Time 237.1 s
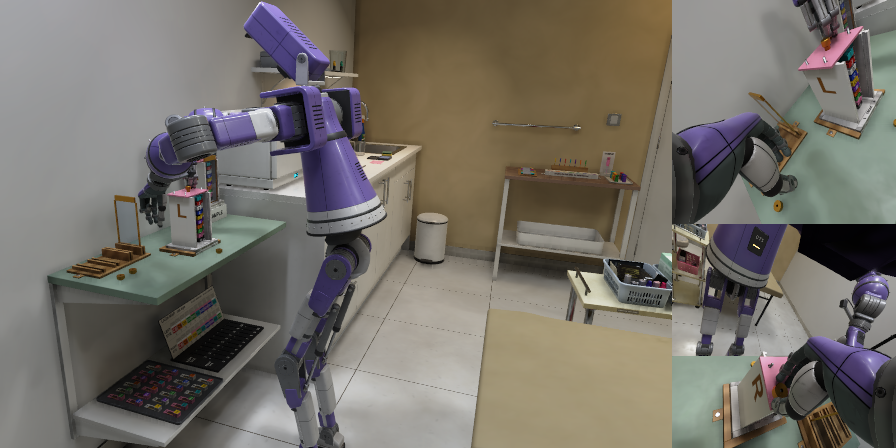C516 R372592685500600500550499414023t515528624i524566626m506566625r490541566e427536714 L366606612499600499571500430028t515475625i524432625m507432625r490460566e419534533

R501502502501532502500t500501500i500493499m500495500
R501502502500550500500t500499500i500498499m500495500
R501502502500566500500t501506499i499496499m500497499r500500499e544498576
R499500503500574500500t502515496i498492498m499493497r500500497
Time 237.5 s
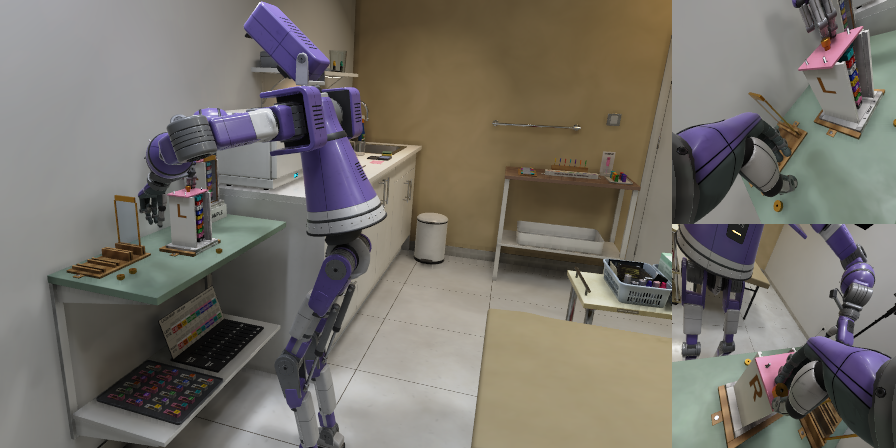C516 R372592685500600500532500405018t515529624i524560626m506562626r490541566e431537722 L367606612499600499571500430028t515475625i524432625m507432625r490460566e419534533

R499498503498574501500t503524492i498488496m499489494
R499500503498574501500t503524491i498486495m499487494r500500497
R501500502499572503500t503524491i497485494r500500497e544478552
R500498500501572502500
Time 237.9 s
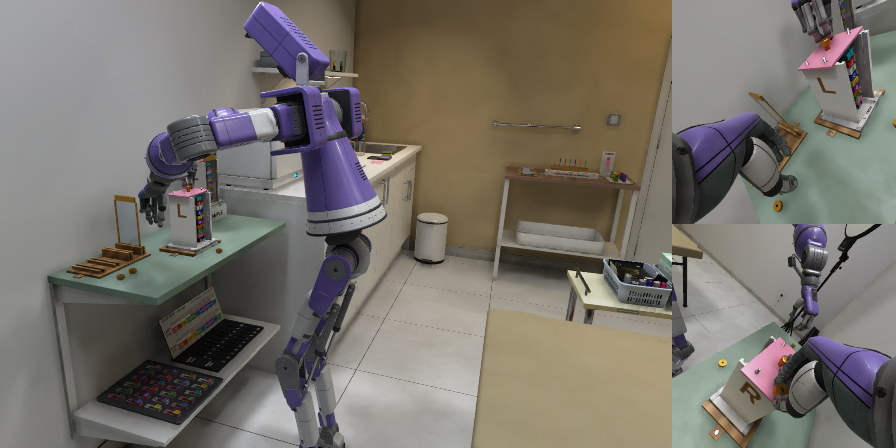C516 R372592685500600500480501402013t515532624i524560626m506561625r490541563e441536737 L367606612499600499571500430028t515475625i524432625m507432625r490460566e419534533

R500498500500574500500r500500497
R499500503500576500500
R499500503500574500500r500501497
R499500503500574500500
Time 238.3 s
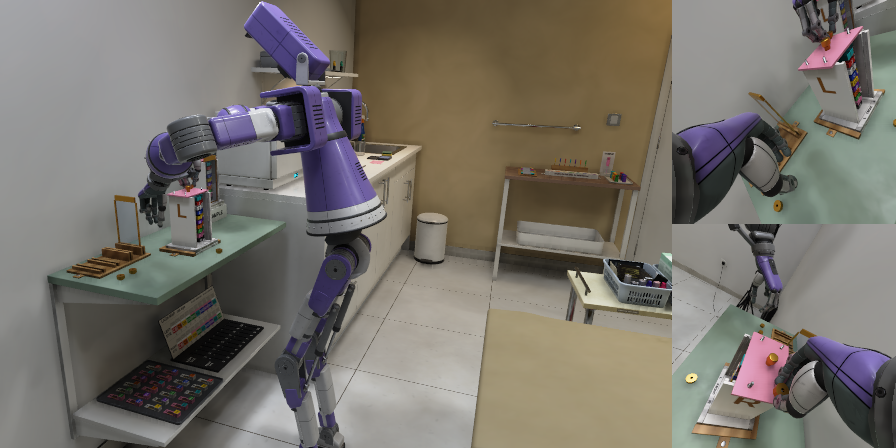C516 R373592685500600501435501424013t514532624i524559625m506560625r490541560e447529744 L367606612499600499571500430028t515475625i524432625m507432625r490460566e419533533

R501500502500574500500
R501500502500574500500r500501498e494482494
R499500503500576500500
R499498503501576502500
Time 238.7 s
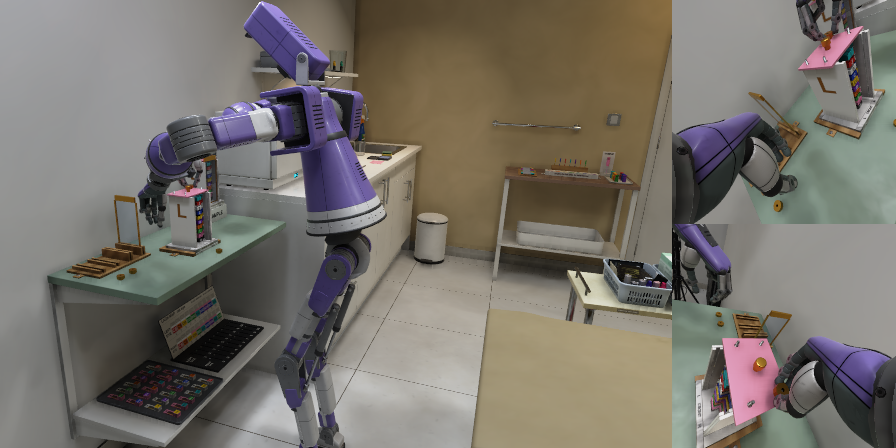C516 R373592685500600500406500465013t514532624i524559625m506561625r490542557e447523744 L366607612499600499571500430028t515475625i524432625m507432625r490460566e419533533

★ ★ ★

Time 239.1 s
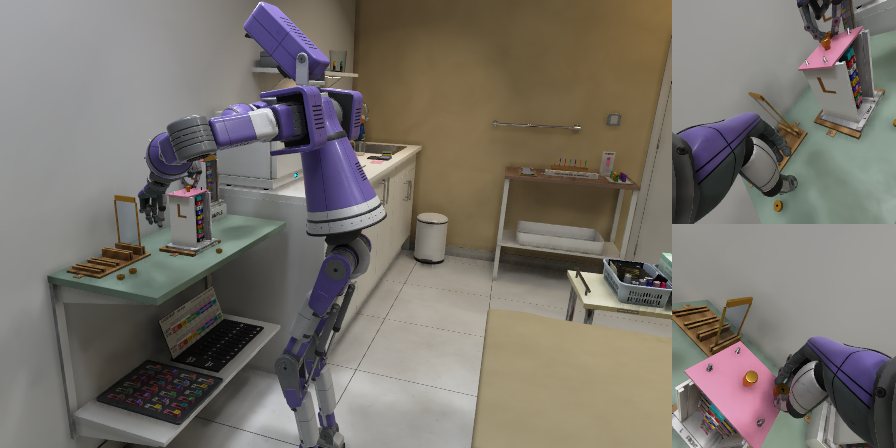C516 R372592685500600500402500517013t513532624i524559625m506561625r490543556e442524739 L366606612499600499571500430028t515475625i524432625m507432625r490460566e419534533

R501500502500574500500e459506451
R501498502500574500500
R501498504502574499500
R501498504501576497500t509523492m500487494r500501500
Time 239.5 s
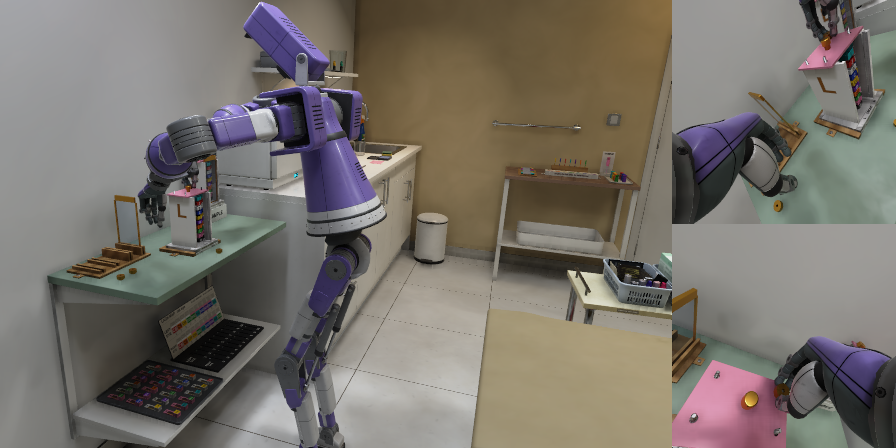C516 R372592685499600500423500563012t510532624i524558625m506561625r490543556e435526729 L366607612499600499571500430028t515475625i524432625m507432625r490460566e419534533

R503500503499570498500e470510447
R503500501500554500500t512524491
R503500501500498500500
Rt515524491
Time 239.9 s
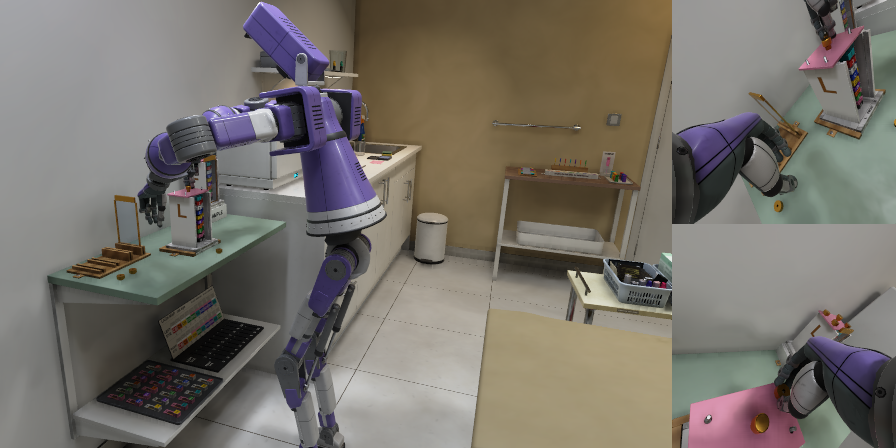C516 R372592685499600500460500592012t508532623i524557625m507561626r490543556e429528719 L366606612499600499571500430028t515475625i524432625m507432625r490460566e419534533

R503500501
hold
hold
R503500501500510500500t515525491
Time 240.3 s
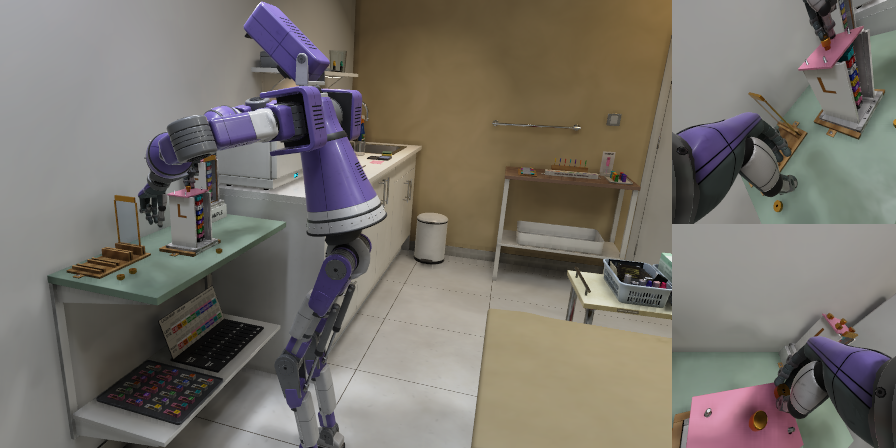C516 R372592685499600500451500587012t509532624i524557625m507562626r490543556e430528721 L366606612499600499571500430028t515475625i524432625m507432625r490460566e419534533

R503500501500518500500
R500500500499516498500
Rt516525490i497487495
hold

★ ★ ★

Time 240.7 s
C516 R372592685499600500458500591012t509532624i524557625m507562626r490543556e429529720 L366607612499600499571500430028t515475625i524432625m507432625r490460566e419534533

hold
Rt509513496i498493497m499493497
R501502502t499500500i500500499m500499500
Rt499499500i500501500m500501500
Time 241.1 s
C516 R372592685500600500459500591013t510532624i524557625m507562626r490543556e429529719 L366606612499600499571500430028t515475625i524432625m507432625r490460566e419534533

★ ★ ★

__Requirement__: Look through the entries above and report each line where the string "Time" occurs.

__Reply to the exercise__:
Time 237.1 s
Time 237.5 s
Time 237.9 s
Time 238.3 s
Time 238.7 s
Time 239.1 s
Time 239.5 s
Time 239.9 s
Time 240.3 s
Time 240.7 s
Time 241.1 s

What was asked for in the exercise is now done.